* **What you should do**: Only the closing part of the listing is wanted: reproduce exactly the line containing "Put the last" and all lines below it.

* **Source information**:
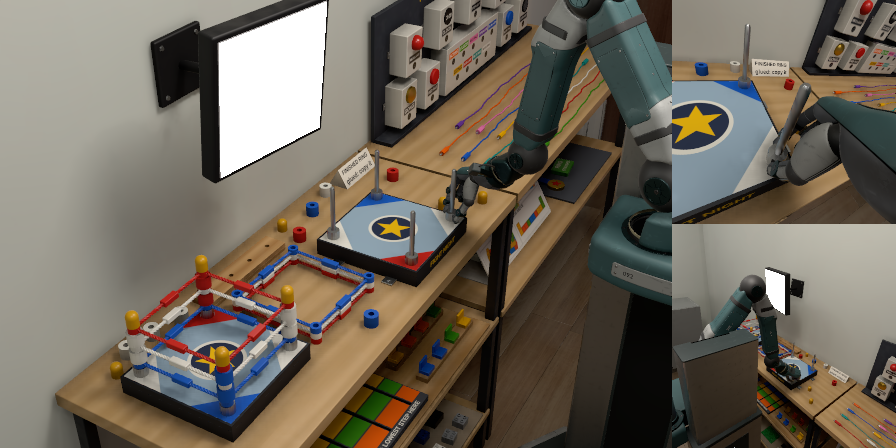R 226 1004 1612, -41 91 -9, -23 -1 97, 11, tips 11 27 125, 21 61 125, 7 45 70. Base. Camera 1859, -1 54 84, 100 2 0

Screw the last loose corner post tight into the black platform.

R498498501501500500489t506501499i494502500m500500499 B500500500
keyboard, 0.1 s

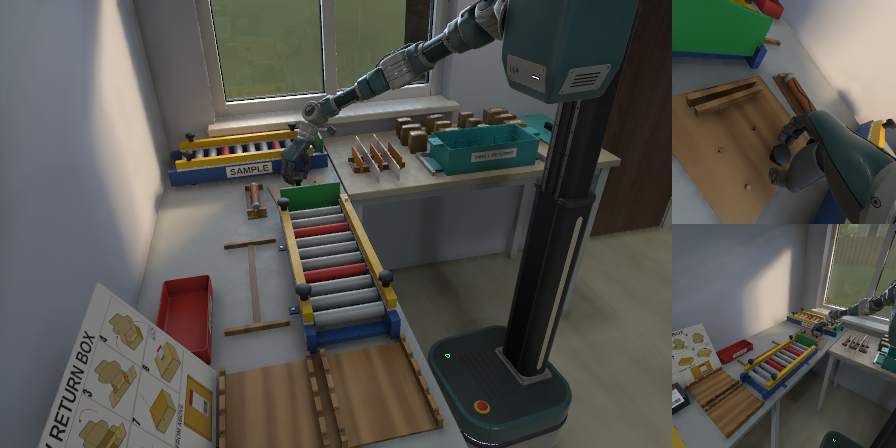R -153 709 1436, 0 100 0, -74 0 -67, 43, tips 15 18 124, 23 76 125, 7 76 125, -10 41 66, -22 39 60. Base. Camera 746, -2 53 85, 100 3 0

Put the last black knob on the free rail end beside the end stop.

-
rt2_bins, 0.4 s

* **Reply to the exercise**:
Put the last black knob on the free rail end beside the end stop.

-
rt2_bins, 0.4 s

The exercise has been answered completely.